CUANDO he visto a mi señora Leire anunciando una Ley Integral de Igualdad de Trato y No Discriminación (las mayúsculas que no falten) me he acordado de aquella impagable quintilla del gran Leonardo Castellani: «¡Igualdad!, oigo gritar / al jorobado Fontova. / Y me pongo a preguntar: / ¿Querrá verse sin joroba / o nos querrá jorobar?». Pero, antes de que me apliquen retroactivamente la anunciada ley, quiero precisar que la mención a ese Fontova de la quintilla en modo alguno sugiere que mi señora Leire sea contrahecha o corcovada, pues a la vista salta que es —como diría el buen Sancho de Dulcinea— «moza de chapa, hecha y derecha y de pelo en pecho», adornada de toda suerte de prendas físicas y morales: una chica, en fin, «preparadísima, hábil y discreta», como la definiera en ocasión famosa el alcalde de Valladolid, y como conviene a un gobierno que es honra y prez del hispánico predio.

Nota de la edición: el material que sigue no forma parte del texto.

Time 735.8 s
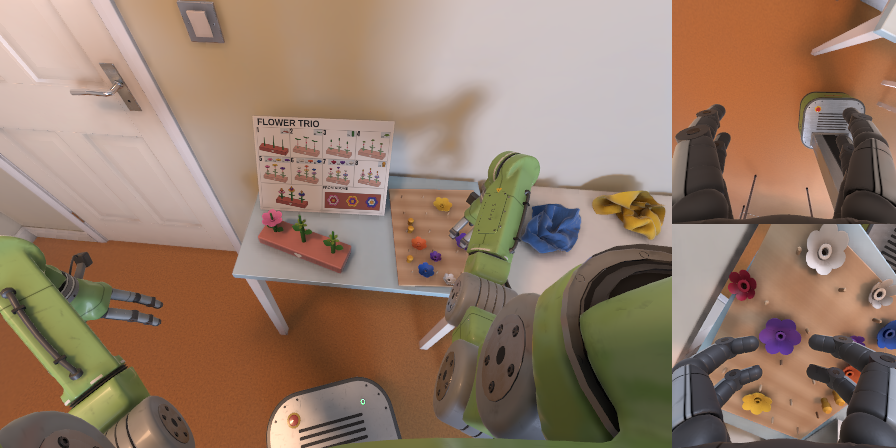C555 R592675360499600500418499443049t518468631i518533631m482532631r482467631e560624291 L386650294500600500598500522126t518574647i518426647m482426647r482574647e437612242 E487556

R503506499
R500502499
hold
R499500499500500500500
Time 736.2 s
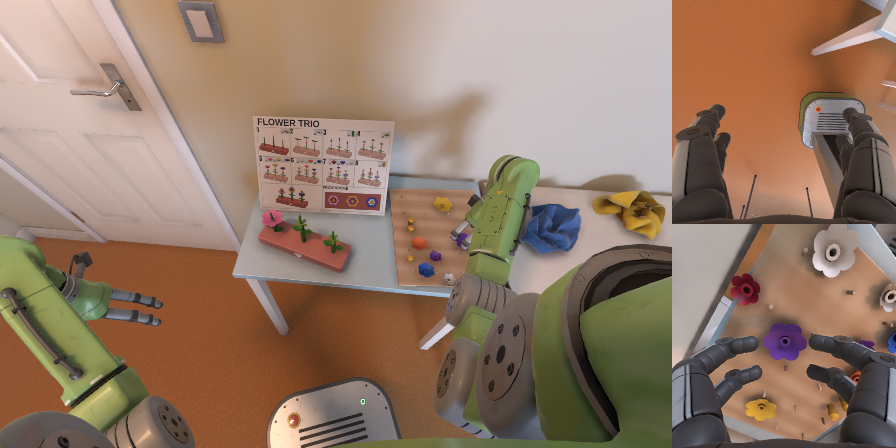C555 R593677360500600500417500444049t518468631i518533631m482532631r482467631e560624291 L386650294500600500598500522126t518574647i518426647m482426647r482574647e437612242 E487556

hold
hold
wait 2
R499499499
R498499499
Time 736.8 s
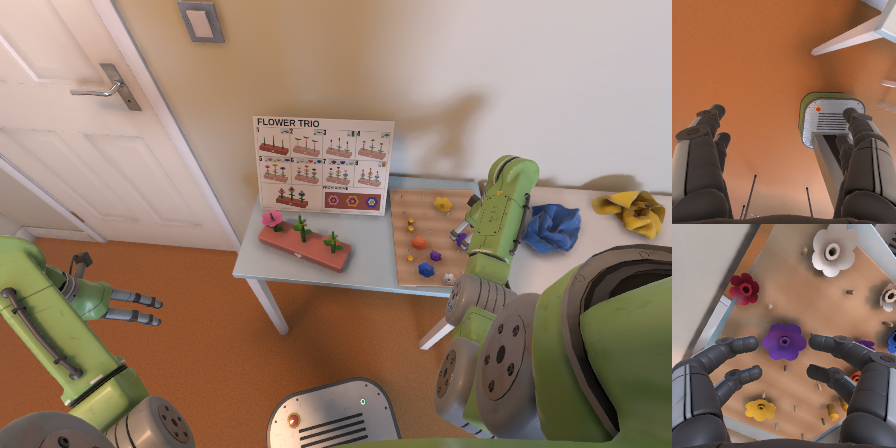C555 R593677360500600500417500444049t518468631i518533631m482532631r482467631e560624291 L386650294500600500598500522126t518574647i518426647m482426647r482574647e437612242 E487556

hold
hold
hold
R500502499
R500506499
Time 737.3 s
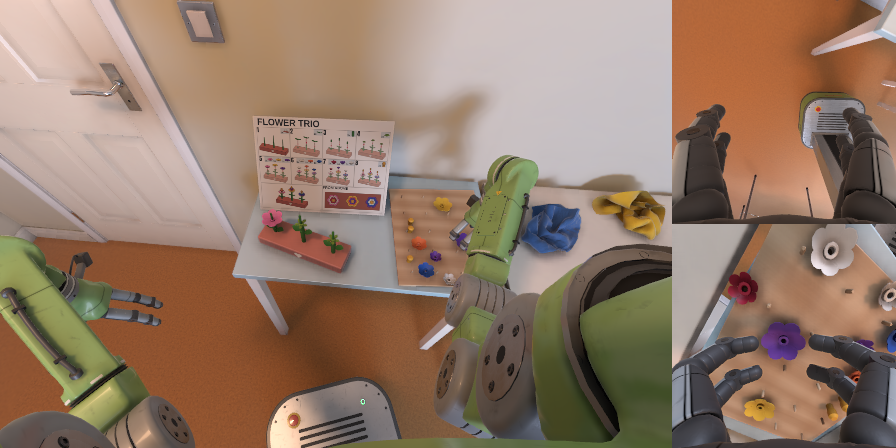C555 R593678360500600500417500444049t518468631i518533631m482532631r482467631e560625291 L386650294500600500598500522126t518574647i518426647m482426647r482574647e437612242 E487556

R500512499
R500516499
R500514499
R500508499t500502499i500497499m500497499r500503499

Y puesto que nada tiene de jorobada mi señora Leire, luna resplandeciente entre todas las esferas que pueblan el empíreo cielo (desde cuyo balcón acertó a vislumbrar la gozosa conjunción astral que derramaría bienes sobre el orbe terráqueo), hemos de concluir que, en efecto, nos querrá jorobar. Siendo la igualdad y la prohibición de toda discriminación principios rectores de nuestro ordenamiento, la ley anunciada parece del todo superflua; salvo que... bajo tan rimbombante título encubra una intención diversa a la que enuncia. «Se trata de construir una sociedad que no humille a nadie y también una sociedad que no permita que nadie sea humillado», nos ha aleccionado mi señora Leire. Y en esa expresión —«construir una sociedad»— que con singular donaire ha deslizado, como las damas de alcurnia deslizan un cuesco sin inmutar la sonrisa, se cifra el sentido de tan rimbombante ley, que no es otro sino proseguir la hoja de ruta trazada hace siete años por el gobierno de nuestro ínclito Zapatero, espejo de príncipes y caballeros; hoja de ruta que no ha rectificado ni un ápice desde entonces y que ha demostrado ser la única línea de actuación coherente de su gobierno, el único empeño en el que nuestro esforzado paladín no ha titubeado, así llovieran crisis económicas o sapos del cielo. Y esa hoja de ruta es la marcada por la ideología de género.
¿Y qué propugna la ideología de género? Pues propugna que la diferencia entre los sexos no es algo natural, sino el producto de prácticas sociales represoras que conviene aniquilar. Propugna que la diferencia sexual entre el varón y la mujer no es una realidad innata propia del ser humano; y que sólo existen géneros: es decir, roles sociales optativos en la conducta sexual del individuo. Para la ideología de género el sexo no es algo determinado por el nacimiento, sino la consecuencia de una elección o deseo. Y cualquiera que ose pronunciarse contra tales apriorismos demenciales será inmediatamente jorobado por esta ley, que considerará reo de homofobia a quien sostenga que el matrimonio es la unión de personas de distinto sexo, o de inductor al machismo a cualquiera que se atreva a deslizar una ironía contra mi señora Leire; y, para acabar de jorobar a los réprobos, la anunciada ley pretende crear una suerte de tribunal policial, encargado de vigilar la conducta social y de ejercer acciones judiciales contra los réprobos, que tendrán —en un flagrante caso de prueba diabólica— que demostrar su inocencia si no desean ser castigados. Así se «construye una sociedad» en la que brillan luminarias como mi señora Leire, día de mi noche, gloria de mi pena, norte de mis caminos, estrella de mi ventura.